The quinoline-based pincer nickel(II) complexes κN ,κ N ,κ N-{R2N-C6H4-(μ-N)-C9H6N}NiX ((R2NNNQ)NiCl: R = Me, 2a; R = Et, 2b) were synthesized by the reaction of the ligand precursors (R2NNNQ)H (R = Me, 1a; R = Et, 1b) with (DME)NiCl2 in the presence of Et3N. Similarly, the pincer nickel(II) derivatives (R2NNNQ)NiX (R = Me, X = Br, 3a; R = Et, X = Br, 3b; R = Me, X = OAc, 4a) were obtained by treatment of the ligands (R2NNNQ)H with the nickel precursor (THF)2NiBr2 or Ni(OAc)2. All of these complexes were characterized by 1H and 13C NMR spectroscopy as well as by elemental analysis.

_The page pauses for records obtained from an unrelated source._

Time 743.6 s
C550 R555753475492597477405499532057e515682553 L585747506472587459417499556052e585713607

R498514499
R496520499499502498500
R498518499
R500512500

Further, the molecular structures of 2a and 3a,b were elucidated by X-ray crystallography. Complex 2a is found to be an efficient catalyst for the direct C–H bond alkylation of substituted benzothiazoles and oxazoles with various unactivated alkyl halides containing β-hydrogens under mild reaction conditions. The catalyst 2a is very robust and was recycled and reused five times for the alkylation reaction without a decrease in its catalytic activity. Preliminary studies reveal that the catalyst 2a acts as an active catalyst and the alkylation reaction appears to operate via a radical pathway.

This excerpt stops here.